Bien que l'auteur prétende rechercher une certaine objectivité et ne pas inverser le manichéisme qu'il dénonce, il me semble incontestable que son livre soit pénétré de son orientation et de ses idées : catholique en premier lieu, de sensibilité royaliste, et en tout cas, aujourd'hui, de droite conservatrice.


Je ne puis nier avoir une sensibilité assez proche de celle de l'auteur et être à cet égard particulièrement réceptif à ses thèses. Néanmoins, je crois qu'il serait réducteur de dire que j'aime ce livre uniquement parce qu'il me correspond, d'autant que je m'efforce de toujours adopter un certain recul par rapport aux "redresseurs de torts". En effet, cet essai a la vertu de s'appuyer sur des travaux d'historiens qui semblent sérieux, divers et documentés afin de mettre en lumière les erreurs ou les biais de l'interprétation habituelle de diverses périodes et divers événements.

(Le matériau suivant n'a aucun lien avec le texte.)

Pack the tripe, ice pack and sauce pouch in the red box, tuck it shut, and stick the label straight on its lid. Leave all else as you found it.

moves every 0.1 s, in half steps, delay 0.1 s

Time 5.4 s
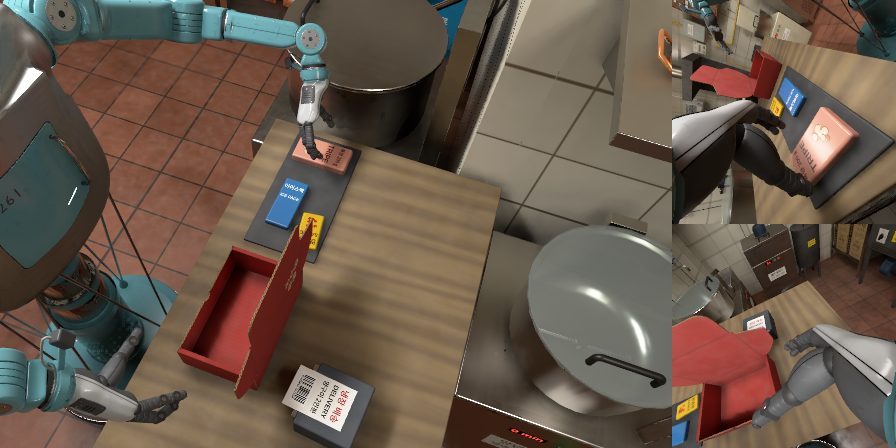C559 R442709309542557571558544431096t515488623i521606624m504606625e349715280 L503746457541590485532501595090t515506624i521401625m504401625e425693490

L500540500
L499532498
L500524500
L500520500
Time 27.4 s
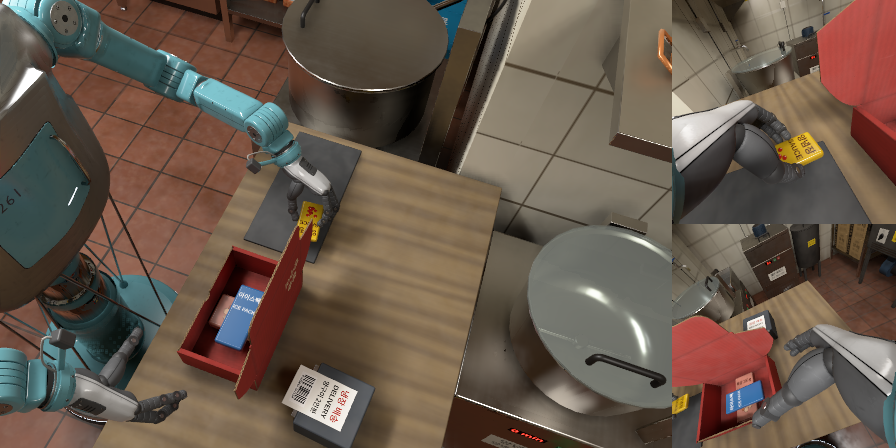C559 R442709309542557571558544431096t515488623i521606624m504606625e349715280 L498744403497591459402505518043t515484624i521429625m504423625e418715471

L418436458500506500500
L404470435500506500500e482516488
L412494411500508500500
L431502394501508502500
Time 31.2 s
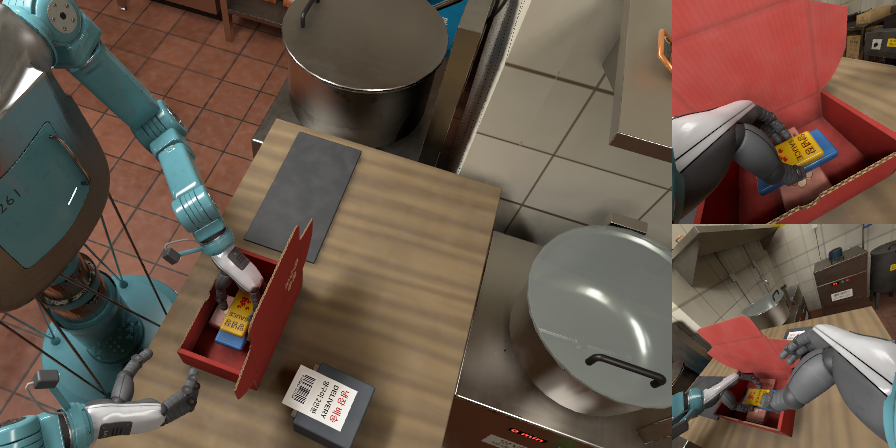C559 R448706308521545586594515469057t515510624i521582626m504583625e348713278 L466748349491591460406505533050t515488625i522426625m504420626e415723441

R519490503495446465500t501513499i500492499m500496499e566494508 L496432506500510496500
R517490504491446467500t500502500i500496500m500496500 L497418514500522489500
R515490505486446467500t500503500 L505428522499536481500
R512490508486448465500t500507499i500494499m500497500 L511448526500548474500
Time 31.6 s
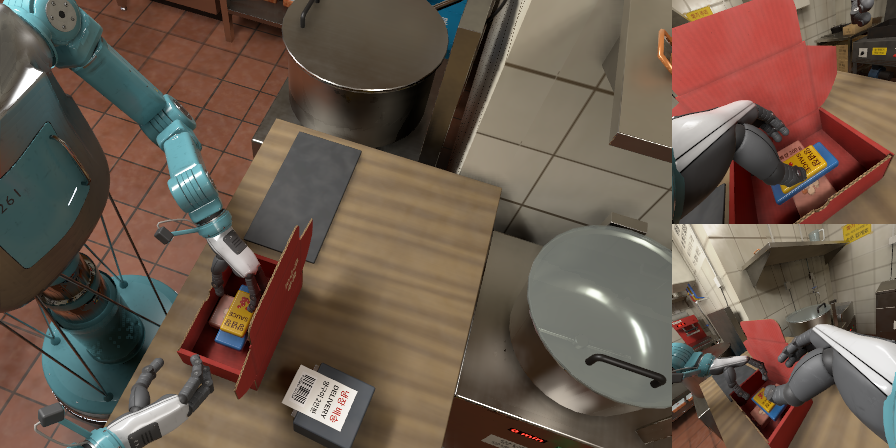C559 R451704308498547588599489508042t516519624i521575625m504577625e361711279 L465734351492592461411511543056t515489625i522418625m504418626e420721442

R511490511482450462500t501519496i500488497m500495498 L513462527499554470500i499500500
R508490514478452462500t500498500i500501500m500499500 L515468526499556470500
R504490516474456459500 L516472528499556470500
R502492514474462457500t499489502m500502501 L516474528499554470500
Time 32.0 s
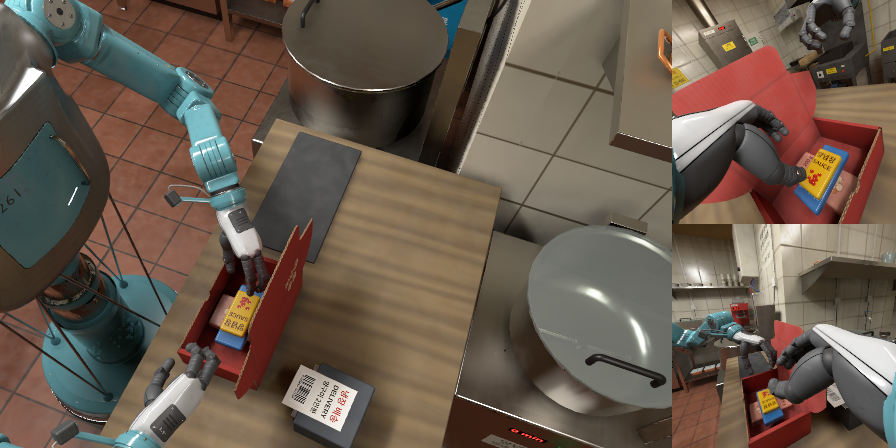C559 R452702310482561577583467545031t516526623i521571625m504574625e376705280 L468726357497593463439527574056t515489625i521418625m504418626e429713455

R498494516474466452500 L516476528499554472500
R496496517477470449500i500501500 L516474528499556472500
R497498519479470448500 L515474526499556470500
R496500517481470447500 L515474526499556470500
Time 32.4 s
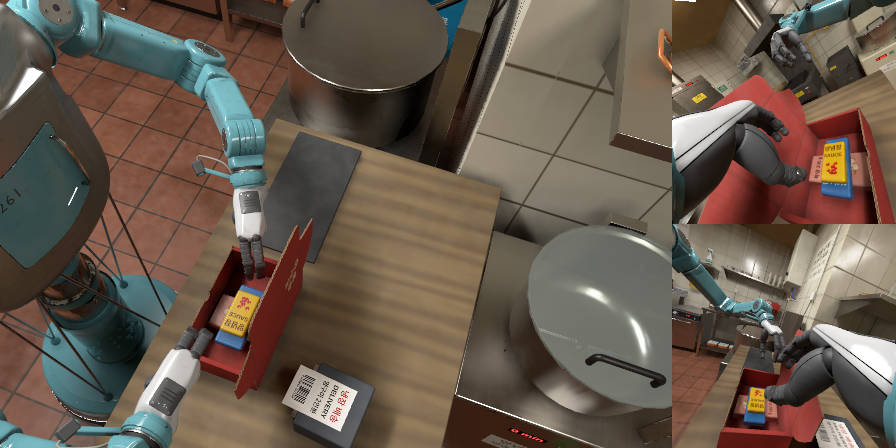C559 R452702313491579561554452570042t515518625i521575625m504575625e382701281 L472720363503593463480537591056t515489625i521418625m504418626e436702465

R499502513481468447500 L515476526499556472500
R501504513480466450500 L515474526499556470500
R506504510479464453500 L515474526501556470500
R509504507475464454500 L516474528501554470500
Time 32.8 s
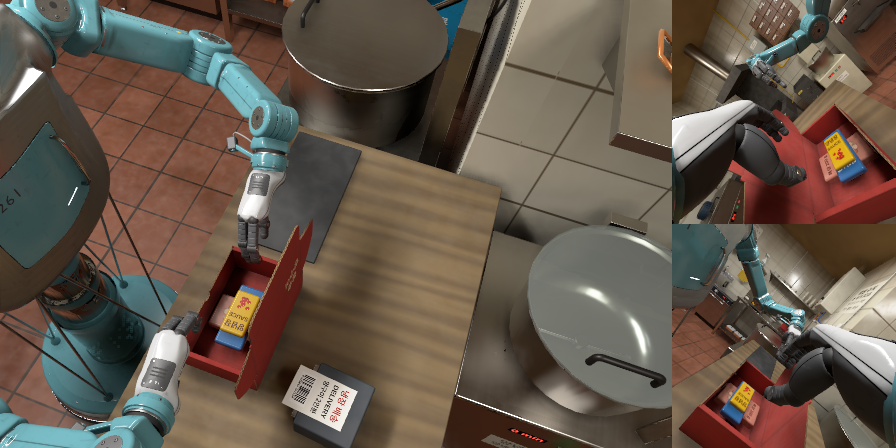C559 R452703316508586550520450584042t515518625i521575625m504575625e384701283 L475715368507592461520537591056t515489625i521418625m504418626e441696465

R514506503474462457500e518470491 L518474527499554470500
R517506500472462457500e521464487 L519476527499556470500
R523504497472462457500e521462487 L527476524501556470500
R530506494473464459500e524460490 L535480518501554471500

Cette historiographie que j'appelle "habituelle", c'est celle véhiculée par l'Université et par l'Education Nationale au fil des décennies, parfois par tradition, parfois par idéologie. Je crois qu'on n'est jamais totalement objectif lorsque l'on tient un discours dans les sciences humaines, et que l'on se laisse souvent porter par ses propres idées, qui colorent le contenu de ce que l'on dit, même si l'on est de bonne foi. De plus, on est souvent tenté de s'inscrire dans un contexte collectif et on est en cela influencé par les idées qui nous entourent. Dire que l'Université et l'Ecole en France (et plus généralement les élites intellectuelles) sont pénétrées depuis l'après-guerre des grilles de lecture marxistes et de leurs épigones ne me semble donc pas relever de l'exagération ou du fantasme. Il est évident qu'il serait caricatural de dire que tous les individus, professeurs, universitaires, seraient représentants de ce courant de pensée, mais cela n'empêche pas d'appréhender la tendance de fond, le courant majoritaire. En ce qui concerne l'histoire, en particulier, science qui touche à notre identité, à "d'où l'on vient", et peut-être donc aussi "où l'on va", la passion n'est jamais très loin, et la subjectivité toujours présente. Car l'histoire procède d'une double vocation : d'abord retracer aussi objectivement que possible les événements et la vie des hommes qui nous ont précédés (c'est la partie la plus "scientifique" de la discipline), ensuite générer un "fil", une continuité explicative d'aujourd'hui, un imaginaire également, qui s'inscrive dans une ligne de fond qui se perpétue dans le temps présent.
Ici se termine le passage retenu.